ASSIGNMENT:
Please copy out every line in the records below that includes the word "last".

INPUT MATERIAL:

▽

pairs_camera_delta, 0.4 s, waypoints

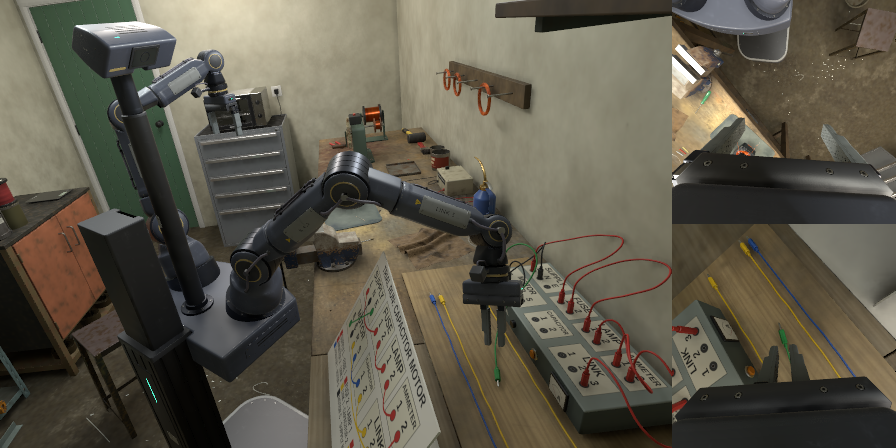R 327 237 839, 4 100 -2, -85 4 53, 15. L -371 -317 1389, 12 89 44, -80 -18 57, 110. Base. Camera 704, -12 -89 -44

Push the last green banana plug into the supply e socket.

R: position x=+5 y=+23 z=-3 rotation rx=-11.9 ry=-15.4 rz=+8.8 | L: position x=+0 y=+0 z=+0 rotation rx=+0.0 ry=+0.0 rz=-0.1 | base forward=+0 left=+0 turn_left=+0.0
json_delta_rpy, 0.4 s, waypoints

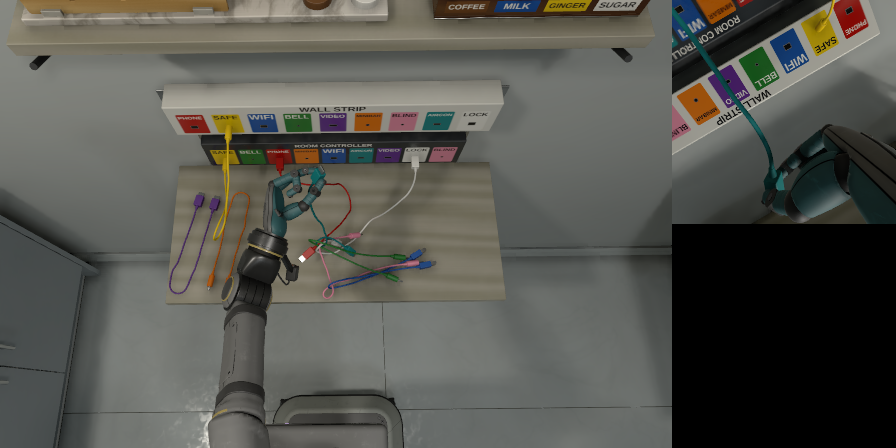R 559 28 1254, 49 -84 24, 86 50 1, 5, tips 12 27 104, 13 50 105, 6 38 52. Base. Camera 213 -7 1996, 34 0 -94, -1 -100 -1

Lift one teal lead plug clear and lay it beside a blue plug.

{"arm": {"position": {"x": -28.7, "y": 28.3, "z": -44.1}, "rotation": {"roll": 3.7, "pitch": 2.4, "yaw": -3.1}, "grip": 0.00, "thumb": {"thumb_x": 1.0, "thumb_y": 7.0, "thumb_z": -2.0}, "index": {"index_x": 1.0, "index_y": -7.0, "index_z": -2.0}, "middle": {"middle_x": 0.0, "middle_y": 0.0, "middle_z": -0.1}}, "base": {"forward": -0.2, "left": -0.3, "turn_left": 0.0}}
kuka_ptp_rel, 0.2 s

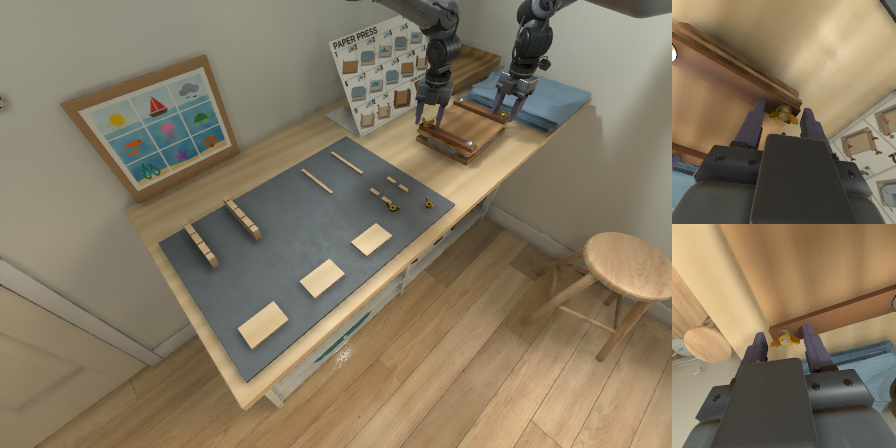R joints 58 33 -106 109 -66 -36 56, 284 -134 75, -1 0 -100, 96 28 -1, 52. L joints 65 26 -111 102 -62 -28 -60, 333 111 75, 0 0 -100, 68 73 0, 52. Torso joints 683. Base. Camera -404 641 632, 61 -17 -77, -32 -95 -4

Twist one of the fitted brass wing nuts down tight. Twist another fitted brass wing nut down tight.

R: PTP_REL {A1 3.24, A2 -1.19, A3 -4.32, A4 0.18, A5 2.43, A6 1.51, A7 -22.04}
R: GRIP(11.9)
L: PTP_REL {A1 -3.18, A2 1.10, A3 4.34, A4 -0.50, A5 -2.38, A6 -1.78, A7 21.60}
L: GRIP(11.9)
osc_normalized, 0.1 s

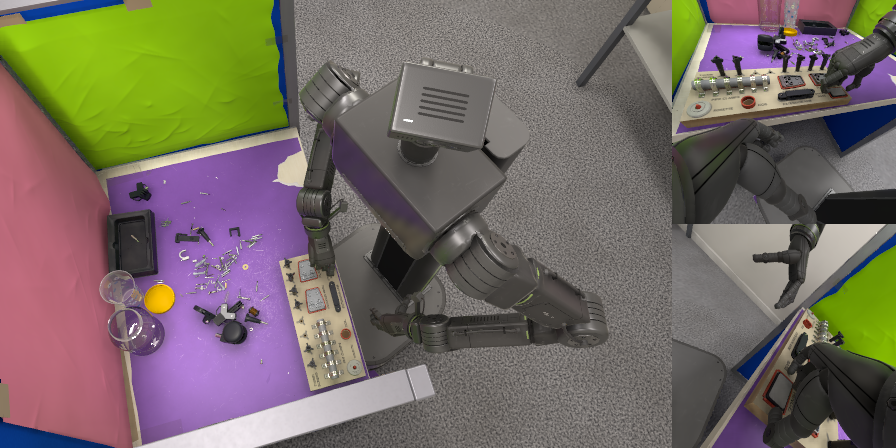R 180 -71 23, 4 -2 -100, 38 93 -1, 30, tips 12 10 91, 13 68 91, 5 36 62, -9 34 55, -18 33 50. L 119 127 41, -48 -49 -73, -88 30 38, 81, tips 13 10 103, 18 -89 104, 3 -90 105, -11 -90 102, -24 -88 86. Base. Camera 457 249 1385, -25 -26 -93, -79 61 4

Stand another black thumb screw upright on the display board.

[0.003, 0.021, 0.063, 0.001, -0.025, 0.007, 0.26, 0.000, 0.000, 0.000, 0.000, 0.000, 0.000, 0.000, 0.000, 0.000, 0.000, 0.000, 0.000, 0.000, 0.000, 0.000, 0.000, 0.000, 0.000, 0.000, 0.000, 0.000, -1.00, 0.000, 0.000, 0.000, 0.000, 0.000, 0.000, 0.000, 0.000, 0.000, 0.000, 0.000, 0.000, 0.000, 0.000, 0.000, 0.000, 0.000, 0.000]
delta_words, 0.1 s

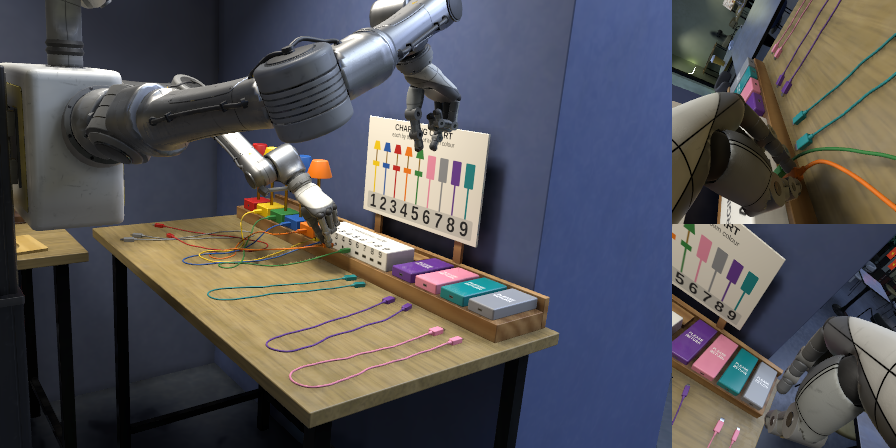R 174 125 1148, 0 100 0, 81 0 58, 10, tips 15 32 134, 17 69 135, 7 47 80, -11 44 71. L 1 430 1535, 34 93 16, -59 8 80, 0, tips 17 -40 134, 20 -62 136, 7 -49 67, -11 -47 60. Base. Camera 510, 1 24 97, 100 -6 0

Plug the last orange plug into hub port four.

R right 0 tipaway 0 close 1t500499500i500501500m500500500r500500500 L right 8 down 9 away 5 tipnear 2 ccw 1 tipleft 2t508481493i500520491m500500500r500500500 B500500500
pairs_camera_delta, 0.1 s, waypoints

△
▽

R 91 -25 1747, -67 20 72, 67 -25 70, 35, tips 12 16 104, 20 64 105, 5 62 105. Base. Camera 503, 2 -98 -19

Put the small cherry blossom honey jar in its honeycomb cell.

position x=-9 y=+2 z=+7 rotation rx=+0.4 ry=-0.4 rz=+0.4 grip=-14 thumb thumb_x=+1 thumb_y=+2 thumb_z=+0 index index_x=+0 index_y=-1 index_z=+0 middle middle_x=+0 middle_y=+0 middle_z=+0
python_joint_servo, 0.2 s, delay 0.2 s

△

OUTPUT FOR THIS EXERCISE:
Push the last green banana plug into the supply e socket.
Plug the last orange plug into hub port four.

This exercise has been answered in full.